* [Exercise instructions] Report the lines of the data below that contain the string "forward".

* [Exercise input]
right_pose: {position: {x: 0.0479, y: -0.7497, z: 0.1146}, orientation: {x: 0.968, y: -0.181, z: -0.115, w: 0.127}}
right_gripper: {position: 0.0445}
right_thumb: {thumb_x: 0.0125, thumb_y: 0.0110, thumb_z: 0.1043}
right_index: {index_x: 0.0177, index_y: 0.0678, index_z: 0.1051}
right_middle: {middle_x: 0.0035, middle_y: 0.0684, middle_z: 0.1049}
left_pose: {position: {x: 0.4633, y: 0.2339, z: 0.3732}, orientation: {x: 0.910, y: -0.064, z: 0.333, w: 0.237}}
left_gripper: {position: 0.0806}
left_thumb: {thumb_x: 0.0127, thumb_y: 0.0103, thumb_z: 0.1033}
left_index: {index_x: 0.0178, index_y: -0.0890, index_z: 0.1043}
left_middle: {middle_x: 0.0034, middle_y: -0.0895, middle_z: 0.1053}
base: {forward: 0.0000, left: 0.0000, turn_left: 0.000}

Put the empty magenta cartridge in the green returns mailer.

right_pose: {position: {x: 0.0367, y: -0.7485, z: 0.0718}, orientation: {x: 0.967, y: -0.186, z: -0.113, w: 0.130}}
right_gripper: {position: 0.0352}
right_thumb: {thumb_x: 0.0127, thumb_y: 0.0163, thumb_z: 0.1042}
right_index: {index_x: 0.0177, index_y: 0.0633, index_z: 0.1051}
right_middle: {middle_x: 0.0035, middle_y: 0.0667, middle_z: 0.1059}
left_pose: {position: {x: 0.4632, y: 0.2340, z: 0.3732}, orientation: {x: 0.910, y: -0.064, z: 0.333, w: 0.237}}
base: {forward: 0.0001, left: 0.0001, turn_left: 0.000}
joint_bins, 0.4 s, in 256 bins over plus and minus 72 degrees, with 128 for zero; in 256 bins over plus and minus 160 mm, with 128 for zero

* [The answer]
base: {forward: 0.0000, left: 0.0000, turn_left: 0.000}
base: {forward: 0.0001, left: 0.0001, turn_left: 0.000}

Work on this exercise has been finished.